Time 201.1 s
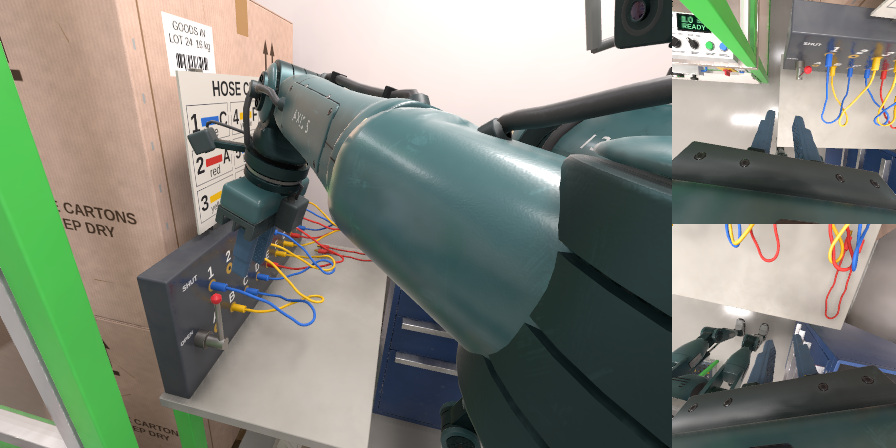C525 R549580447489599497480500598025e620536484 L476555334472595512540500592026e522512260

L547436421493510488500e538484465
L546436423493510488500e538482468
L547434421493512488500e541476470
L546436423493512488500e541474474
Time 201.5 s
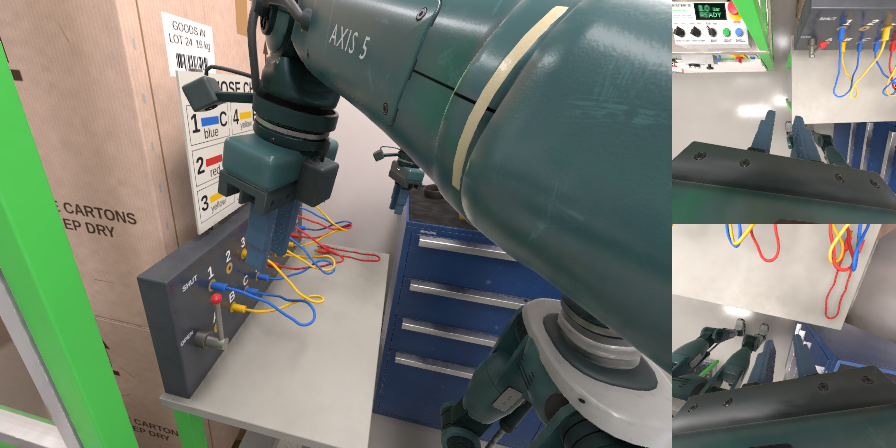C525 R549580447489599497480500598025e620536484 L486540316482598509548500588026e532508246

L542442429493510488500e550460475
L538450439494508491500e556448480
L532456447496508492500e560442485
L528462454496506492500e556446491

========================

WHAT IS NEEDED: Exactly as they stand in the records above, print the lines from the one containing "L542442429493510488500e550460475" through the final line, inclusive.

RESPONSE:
L542442429493510488500e550460475
L538450439494508491500e556448480
L532456447496508492500e560442485
L528462454496506492500e556446491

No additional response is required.